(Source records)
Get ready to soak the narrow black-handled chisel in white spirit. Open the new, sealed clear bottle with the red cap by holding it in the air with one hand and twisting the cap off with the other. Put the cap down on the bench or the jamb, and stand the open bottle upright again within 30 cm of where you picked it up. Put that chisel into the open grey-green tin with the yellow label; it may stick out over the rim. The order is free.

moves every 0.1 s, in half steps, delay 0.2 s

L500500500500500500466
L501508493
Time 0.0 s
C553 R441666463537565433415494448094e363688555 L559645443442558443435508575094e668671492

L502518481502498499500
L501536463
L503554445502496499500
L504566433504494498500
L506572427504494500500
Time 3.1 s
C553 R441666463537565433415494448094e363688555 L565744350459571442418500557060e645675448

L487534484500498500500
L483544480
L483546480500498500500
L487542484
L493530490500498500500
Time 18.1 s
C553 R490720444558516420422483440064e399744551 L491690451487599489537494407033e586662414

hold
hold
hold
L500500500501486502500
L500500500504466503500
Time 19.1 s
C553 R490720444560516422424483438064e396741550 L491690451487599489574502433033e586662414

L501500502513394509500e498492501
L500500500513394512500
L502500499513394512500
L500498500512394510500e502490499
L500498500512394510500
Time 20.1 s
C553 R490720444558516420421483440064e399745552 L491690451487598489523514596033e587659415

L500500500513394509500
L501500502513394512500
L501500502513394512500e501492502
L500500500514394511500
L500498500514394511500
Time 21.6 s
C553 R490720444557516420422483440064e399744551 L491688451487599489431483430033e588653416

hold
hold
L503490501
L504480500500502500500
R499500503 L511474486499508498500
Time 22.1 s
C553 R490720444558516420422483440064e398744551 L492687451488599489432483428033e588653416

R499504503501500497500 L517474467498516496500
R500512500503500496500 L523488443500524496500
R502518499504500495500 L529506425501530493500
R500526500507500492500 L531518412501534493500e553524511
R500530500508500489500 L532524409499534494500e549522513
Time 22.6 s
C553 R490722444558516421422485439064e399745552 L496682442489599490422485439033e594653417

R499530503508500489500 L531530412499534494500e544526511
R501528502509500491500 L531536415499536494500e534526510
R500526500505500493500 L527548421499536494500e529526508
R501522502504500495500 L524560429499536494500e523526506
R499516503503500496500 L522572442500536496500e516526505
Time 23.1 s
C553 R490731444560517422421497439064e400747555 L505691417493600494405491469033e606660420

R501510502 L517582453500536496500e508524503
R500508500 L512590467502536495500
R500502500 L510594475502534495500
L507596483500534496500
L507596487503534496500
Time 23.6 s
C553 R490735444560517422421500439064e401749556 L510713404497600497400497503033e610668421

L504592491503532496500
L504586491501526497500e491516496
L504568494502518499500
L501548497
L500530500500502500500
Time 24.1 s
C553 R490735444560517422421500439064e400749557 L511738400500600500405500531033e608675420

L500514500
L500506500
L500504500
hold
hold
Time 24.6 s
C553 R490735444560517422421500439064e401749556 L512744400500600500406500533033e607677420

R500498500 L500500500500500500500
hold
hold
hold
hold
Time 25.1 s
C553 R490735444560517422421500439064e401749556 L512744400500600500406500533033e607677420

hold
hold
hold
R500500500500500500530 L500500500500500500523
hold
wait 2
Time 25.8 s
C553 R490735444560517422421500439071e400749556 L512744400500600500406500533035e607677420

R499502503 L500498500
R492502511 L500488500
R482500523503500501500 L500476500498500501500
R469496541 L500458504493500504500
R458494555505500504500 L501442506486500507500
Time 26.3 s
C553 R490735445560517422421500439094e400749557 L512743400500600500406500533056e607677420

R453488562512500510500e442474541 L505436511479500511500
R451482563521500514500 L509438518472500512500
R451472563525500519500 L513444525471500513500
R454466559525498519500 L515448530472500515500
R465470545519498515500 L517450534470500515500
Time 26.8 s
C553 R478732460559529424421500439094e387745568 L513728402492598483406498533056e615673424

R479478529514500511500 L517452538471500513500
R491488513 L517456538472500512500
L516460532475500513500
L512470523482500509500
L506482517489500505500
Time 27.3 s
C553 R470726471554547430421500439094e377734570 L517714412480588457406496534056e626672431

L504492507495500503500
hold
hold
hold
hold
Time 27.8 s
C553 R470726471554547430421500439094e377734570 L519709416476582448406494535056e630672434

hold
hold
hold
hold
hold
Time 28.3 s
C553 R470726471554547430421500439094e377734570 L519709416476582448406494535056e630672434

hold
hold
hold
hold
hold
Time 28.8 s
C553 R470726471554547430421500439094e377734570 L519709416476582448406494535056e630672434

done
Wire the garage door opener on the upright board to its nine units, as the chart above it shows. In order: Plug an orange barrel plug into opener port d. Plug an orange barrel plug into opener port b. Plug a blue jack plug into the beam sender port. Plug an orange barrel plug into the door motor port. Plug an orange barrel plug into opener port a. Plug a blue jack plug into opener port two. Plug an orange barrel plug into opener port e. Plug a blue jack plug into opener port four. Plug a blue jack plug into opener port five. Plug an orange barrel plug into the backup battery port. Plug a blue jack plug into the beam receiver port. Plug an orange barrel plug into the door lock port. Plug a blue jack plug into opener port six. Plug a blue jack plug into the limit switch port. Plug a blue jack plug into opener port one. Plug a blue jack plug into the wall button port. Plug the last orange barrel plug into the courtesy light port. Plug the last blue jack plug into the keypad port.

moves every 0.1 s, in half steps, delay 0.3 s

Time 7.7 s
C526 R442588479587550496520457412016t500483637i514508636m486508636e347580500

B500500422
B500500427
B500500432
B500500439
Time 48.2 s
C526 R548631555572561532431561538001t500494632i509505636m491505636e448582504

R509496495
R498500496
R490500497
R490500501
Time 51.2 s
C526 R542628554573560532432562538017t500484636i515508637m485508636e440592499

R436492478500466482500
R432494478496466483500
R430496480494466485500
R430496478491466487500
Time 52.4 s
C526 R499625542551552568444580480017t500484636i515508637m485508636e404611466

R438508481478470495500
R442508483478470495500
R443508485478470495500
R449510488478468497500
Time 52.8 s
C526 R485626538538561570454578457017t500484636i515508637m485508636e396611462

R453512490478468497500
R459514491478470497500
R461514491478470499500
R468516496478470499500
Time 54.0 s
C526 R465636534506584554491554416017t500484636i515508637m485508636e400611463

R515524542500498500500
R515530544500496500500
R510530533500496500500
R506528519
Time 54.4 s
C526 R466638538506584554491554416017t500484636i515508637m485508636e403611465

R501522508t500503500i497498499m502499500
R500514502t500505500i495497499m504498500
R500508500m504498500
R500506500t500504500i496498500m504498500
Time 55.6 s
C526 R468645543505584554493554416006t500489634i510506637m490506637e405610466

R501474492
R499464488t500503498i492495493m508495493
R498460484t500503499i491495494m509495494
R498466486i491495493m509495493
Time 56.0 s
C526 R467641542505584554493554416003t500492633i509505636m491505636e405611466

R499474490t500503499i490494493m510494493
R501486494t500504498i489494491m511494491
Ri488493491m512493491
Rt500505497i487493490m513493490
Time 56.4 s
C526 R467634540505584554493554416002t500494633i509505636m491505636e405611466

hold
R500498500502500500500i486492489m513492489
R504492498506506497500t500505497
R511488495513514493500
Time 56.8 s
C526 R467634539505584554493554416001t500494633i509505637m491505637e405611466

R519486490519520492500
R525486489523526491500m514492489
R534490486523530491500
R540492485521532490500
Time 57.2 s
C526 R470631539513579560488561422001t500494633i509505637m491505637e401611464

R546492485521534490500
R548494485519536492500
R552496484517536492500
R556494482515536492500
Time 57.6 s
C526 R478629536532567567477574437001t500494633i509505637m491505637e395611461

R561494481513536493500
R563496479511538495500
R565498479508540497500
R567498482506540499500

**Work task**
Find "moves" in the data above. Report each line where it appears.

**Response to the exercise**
moves every 0.1 s, in half steps, delay 0.2 s
moves every 0.1 s, in half steps, delay 0.3 s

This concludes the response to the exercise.